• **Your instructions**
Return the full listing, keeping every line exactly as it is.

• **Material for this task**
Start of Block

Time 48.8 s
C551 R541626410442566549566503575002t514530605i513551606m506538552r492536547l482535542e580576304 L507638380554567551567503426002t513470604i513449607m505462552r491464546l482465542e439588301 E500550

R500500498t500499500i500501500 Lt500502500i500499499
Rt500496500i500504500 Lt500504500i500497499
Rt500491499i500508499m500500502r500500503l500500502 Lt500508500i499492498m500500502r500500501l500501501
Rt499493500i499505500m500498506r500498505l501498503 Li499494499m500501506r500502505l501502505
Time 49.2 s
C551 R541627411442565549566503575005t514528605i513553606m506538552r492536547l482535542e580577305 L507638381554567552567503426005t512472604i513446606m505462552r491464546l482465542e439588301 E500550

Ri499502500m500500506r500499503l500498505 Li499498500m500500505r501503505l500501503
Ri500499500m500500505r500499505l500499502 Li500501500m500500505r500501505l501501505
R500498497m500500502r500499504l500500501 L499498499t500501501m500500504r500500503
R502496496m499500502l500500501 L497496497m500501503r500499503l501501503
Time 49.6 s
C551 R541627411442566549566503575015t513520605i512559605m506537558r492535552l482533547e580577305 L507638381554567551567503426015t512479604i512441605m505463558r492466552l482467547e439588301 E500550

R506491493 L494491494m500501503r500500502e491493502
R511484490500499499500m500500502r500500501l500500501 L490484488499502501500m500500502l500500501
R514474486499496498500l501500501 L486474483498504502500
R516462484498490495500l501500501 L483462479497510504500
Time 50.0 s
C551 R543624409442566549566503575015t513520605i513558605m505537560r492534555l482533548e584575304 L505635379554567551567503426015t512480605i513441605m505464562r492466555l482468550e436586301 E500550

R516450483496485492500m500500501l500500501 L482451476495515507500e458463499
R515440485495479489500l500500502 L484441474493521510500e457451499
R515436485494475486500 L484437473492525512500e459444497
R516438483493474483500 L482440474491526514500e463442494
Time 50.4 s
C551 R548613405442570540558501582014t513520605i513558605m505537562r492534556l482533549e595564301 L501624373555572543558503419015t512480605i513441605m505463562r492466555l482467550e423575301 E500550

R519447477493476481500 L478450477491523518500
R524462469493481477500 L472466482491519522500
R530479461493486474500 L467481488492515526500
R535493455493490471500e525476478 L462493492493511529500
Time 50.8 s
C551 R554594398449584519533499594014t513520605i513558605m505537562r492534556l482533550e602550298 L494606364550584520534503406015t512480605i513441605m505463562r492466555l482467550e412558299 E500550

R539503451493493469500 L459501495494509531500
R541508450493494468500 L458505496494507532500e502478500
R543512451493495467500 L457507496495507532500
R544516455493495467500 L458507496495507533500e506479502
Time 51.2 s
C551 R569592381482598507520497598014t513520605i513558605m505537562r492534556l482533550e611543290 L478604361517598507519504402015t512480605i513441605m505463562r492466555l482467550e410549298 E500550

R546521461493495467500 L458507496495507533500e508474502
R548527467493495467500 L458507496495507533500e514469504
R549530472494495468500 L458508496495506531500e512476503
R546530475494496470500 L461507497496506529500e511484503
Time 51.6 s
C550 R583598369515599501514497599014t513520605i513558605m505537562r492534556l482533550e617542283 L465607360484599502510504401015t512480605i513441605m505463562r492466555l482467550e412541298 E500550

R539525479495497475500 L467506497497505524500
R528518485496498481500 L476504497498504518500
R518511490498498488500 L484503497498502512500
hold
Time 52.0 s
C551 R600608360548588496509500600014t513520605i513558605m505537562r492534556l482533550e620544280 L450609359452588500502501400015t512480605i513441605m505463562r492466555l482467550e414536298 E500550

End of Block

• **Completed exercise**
Time 48.8 s
C551 R541626410442566549566503575002t514530605i513551606m506538552r492536547l482535542e580576304 L507638380554567551567503426002t513470604i513449607m505462552r491464546l482465542e439588301 E500550

R500500498t500499500i500501500 Lt500502500i500499499
Rt500496500i500504500 Lt500504500i500497499
Rt500491499i500508499m500500502r500500503l500500502 Lt500508500i499492498m500500502r500500501l500501501
Rt499493500i499505500m500498506r500498505l501498503 Li499494499m500501506r500502505l501502505
Time 49.2 s
C551 R541627411442565549566503575005t514528605i513553606m506538552r492536547l482535542e580577305 L507638381554567552567503426005t512472604i513446606m505462552r491464546l482465542e439588301 E500550

Ri499502500m500500506r500499503l500498505 Li499498500m500500505r501503505l500501503
Ri500499500m500500505r500499505l500499502 Li500501500m500500505r500501505l501501505
R500498497m500500502r500499504l500500501 L499498499t500501501m500500504r500500503
R502496496m499500502l500500501 L497496497m500501503r500499503l501501503
Time 49.6 s
C551 R541627411442566549566503575015t513520605i512559605m506537558r492535552l482533547e580577305 L507638381554567551567503426015t512479604i512441605m505463558r492466552l482467547e439588301 E500550

R506491493 L494491494m500501503r500500502e491493502
R511484490500499499500m500500502r500500501l500500501 L490484488499502501500m500500502l500500501
R514474486499496498500l501500501 L486474483498504502500
R516462484498490495500l501500501 L483462479497510504500
Time 50.0 s
C551 R543624409442566549566503575015t513520605i513558605m505537560r492534555l482533548e584575304 L505635379554567551567503426015t512480605i513441605m505464562r492466555l482468550e436586301 E500550

R516450483496485492500m500500501l500500501 L482451476495515507500e458463499
R515440485495479489500l500500502 L484441474493521510500e457451499
R515436485494475486500 L484437473492525512500e459444497
R516438483493474483500 L482440474491526514500e463442494
Time 50.4 s
C551 R548613405442570540558501582014t513520605i513558605m505537562r492534556l482533549e595564301 L501624373555572543558503419015t512480605i513441605m505463562r492466555l482467550e423575301 E500550

R519447477493476481500 L478450477491523518500
R524462469493481477500 L472466482491519522500
R530479461493486474500 L467481488492515526500
R535493455493490471500e525476478 L462493492493511529500
Time 50.8 s
C551 R554594398449584519533499594014t513520605i513558605m505537562r492534556l482533550e602550298 L494606364550584520534503406015t512480605i513441605m505463562r492466555l482467550e412558299 E500550

R539503451493493469500 L459501495494509531500
R541508450493494468500 L458505496494507532500e502478500
R543512451493495467500 L457507496495507532500
R544516455493495467500 L458507496495507533500e506479502
Time 51.2 s
C551 R569592381482598507520497598014t513520605i513558605m505537562r492534556l482533550e611543290 L478604361517598507519504402015t512480605i513441605m505463562r492466555l482467550e410549298 E500550

R546521461493495467500 L458507496495507533500e508474502
R548527467493495467500 L458507496495507533500e514469504
R549530472494495468500 L458508496495506531500e512476503
R546530475494496470500 L461507497496506529500e511484503
Time 51.6 s
C550 R583598369515599501514497599014t513520605i513558605m505537562r492534556l482533550e617542283 L465607360484599502510504401015t512480605i513441605m505463562r492466555l482467550e412541298 E500550

R539525479495497475500 L467506497497505524500
R528518485496498481500 L476504497498504518500
R518511490498498488500 L484503497498502512500
hold
Time 52.0 s
C551 R600608360548588496509500600014t513520605i513558605m505537562r492534556l482533550e620544280 L450609359452588500502501400015t512480605i513441605m505463562r492466555l482467550e414536298 E500550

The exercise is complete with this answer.